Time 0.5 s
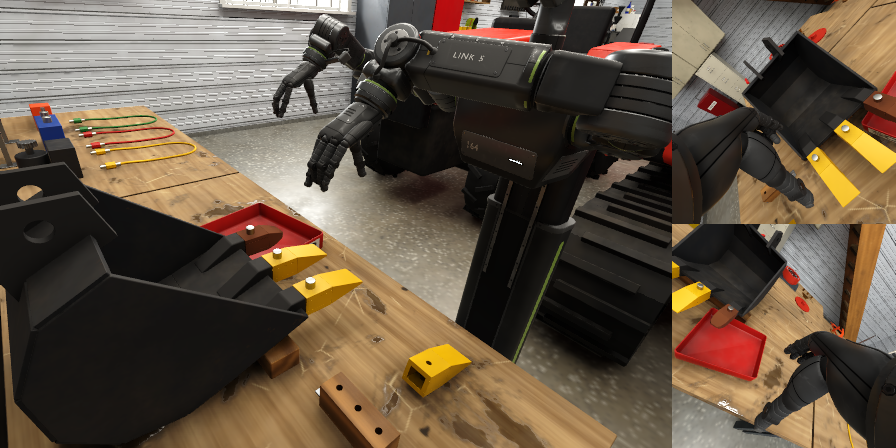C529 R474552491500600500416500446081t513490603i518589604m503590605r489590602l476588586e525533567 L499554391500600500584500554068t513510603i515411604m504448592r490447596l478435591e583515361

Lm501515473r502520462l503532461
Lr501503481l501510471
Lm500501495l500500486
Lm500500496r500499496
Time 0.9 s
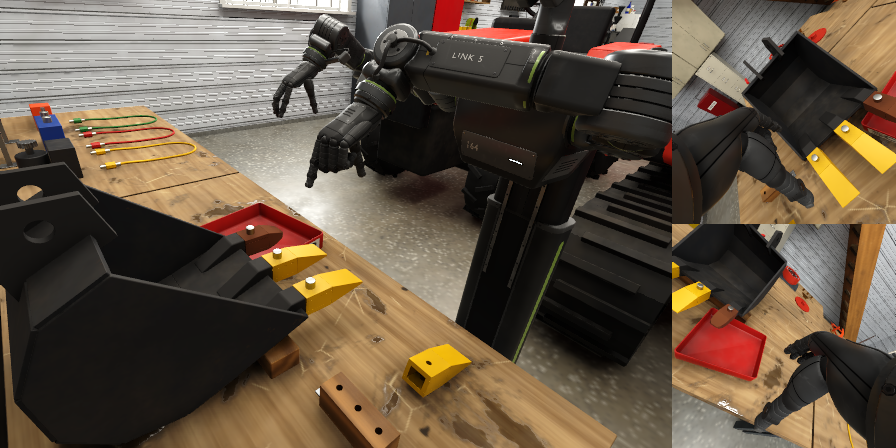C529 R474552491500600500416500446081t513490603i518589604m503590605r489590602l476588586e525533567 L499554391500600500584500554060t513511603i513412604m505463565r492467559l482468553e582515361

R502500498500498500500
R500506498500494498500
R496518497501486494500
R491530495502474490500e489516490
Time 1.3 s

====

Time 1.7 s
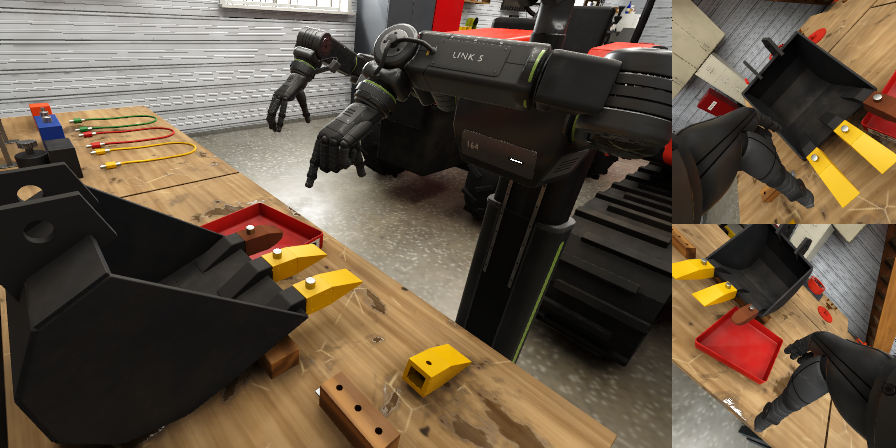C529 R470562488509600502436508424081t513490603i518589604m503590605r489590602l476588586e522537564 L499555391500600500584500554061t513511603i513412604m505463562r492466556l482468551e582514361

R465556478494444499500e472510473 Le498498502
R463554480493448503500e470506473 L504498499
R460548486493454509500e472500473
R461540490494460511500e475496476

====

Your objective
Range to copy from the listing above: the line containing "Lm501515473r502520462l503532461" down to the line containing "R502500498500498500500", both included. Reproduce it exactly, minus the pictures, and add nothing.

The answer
Lm501515473r502520462l503532461
Lr501503481l501510471
Lm500501495l500500486
Lm500500496r500499496
Time 0.9 s
C529 R474552491500600500416500446081t513490603i518589604m503590605r489590602l476588586e525533567 L499554391500600500584500554060t513511603i513412604m505463565r492467559l482468553e582515361

R502500498500498500500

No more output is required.